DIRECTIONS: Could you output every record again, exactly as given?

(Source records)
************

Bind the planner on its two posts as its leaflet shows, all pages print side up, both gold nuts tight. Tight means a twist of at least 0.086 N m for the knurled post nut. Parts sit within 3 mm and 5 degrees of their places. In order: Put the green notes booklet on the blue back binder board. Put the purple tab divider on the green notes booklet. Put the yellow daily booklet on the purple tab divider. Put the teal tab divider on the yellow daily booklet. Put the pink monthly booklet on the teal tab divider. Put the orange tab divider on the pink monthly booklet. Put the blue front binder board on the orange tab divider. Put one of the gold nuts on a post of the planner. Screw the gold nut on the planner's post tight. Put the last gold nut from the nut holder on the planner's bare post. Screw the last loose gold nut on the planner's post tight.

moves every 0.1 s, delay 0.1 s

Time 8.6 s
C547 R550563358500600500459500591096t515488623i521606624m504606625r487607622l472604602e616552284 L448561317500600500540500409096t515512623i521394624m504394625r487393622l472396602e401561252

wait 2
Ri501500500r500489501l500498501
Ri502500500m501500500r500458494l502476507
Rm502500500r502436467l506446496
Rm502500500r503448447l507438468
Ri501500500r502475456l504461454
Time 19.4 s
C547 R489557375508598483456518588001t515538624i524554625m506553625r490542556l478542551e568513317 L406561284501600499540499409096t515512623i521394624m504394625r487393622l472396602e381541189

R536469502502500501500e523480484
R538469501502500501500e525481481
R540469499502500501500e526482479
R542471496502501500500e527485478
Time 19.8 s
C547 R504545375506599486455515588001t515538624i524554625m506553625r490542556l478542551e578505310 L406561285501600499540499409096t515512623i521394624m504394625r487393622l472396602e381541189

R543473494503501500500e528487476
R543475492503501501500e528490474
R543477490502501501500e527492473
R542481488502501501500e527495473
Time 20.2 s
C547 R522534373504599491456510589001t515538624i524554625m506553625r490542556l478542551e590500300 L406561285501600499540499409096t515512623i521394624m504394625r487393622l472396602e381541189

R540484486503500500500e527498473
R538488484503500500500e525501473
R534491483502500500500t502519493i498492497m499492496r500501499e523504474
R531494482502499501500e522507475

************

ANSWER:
Bind the planner on its two posts as its leaflet shows, all pages print side up, both gold nuts tight. Tight means a twist of at least 0.086 N m for the knurled post nut. Parts sit within 3 mm and 5 degrees of their places. In order: Put the green notes booklet on the blue back binder board. Put the purple tab divider on the green notes booklet. Put the yellow daily booklet on the purple tab divider. Put the teal tab divider on the yellow daily booklet. Put the pink monthly booklet on the teal tab divider. Put the orange tab divider on the pink monthly booklet. Put the blue front binder board on the orange tab divider. Put one of the gold nuts on a post of the planner. Screw the gold nut on the planner's post tight. Put the last gold nut from the nut holder on the planner's bare post. Screw the last loose gold nut on the planner's post tight.

moves every 0.1 s, delay 0.1 s

Time 8.6 s
C547 R550563358500600500459500591096t515488623i521606624m504606625r487607622l472604602e616552284 L448561317500600500540500409096t515512623i521394624m504394625r487393622l472396602e401561252

wait 2
Ri501500500r500489501l500498501
Ri502500500m501500500r500458494l502476507
Rm502500500r502436467l506446496
Rm502500500r503448447l507438468
Ri501500500r502475456l504461454
Time 19.4 s
C547 R489557375508598483456518588001t515538624i524554625m506553625r490542556l478542551e568513317 L406561284501600499540499409096t515512623i521394624m504394625r487393622l472396602e381541189

R536469502502500501500e523480484
R538469501502500501500e525481481
R540469499502500501500e526482479
R542471496502501500500e527485478
Time 19.8 s
C547 R504545375506599486455515588001t515538624i524554625m506553625r490542556l478542551e578505310 L406561285501600499540499409096t515512623i521394624m504394625r487393622l472396602e381541189

R543473494503501500500e528487476
R543475492503501501500e528490474
R543477490502501501500e527492473
R542481488502501501500e527495473
Time 20.2 s
C547 R522534373504599491456510589001t515538624i524554625m506553625r490542556l478542551e590500300 L406561285501600499540499409096t515512623i521394624m504394625r487393622l472396602e381541189

R540484486503500500500e527498473
R538488484503500500500e525501473
R534491483502500500500t502519493i498492497m499492496r500501499e523504474
R531494482502499501500e522507475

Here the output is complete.